[cfe-dev] searching for an empty string in an empty string

Marshall Clow mclow.lists at gmail.com
Tue Jun 2 08:32:45 PDT 2015

On Tue, Jun 2, 2015 at 7:51 AM, Tomasz Mikolajczyk <tmmikolajczyk at gmail.com>

> Hi,
> What should be the value of a pos variable in the following piece of code?
> auto pos = std::string().find("");
> I couldn't find answer to that and noticed it varies between standard
> library implementations. For most I've checked pos is 0 (libstdc++, libcxx,
> msvc). I noticed it is npos for Oracle Solaris SunPRO. I think that both
> results are explainable.
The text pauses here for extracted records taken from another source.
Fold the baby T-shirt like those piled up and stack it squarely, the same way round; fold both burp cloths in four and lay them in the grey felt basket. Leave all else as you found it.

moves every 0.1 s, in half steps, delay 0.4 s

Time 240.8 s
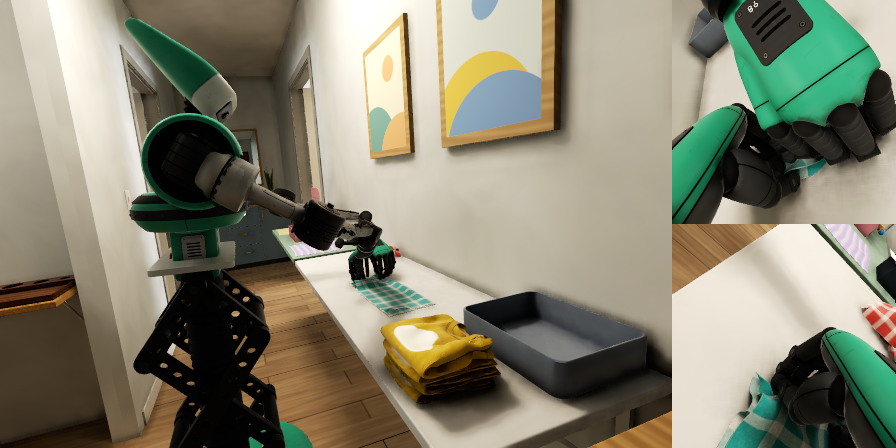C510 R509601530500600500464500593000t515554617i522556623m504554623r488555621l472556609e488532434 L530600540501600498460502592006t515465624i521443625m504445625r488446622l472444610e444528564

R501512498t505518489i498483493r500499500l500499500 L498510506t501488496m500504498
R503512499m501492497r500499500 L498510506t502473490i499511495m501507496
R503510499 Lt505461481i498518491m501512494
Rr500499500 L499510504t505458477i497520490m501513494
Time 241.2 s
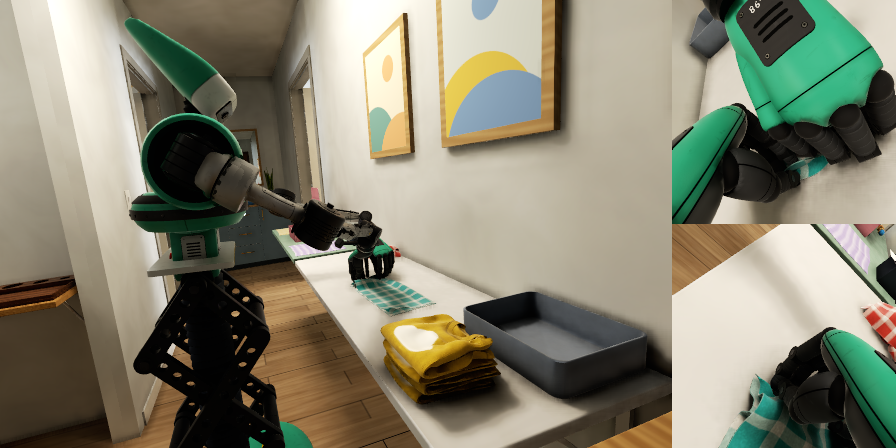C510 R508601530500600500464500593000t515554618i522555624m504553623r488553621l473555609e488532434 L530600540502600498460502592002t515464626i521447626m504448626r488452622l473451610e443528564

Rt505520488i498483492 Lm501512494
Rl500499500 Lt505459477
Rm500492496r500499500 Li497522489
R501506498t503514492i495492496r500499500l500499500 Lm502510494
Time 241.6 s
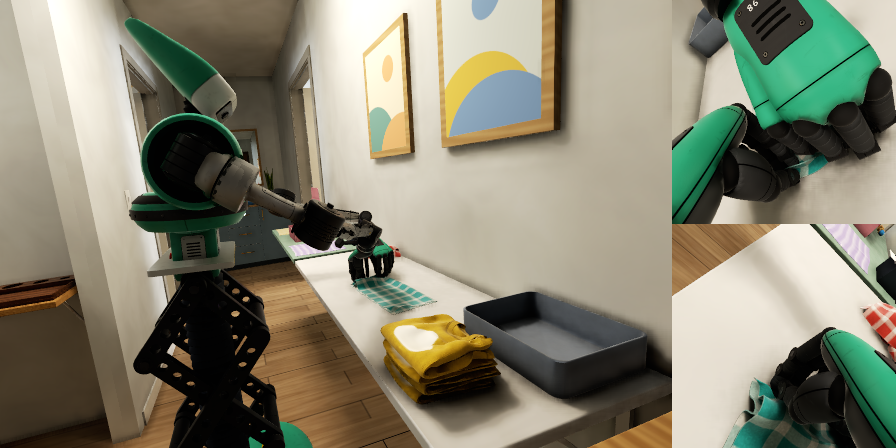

Is it an UB?
I believe that 0 is the correct answer.

First, a pile of standardese (taken from [string::find]):

size_type find(const charT* s, size_type pos = 0) const;
Requires: s points to an array of at least traits::length(s) + 1 elements
of charT.
Returns: find(basic_string(s), pos).

and then:

size_type find(const basic_string& str, size_type pos = 0) const noexcept;
Effects: Determines the lowest position xpos, if possible, such that both
of the following conditions obtain:
— pos <= xpos and xpos + str.size() <= size();
— traits::eq(at(xpos+I), str.at(I)) for all elements I of the string
controlled by str.
Returns: xpos if the function can determine such a value for xpos.
Otherwise, returns npos.
Remarks: Uses traits::eq().

The first chunk of text says that your call is equivalent to:
     std::string().find(string(""), 0);

The second chuck talks about the results of find(string, pos).
Returning 0 fulfills the first condition: pos <= xpos and xpos + str.size()
<= size()
Returning 0 also fulfills the second condition, because there are no
"elements of the string controlled by str"

-- Marshall

P.S. If I were you, I would file a bug against Oracle Solaris SunPRO.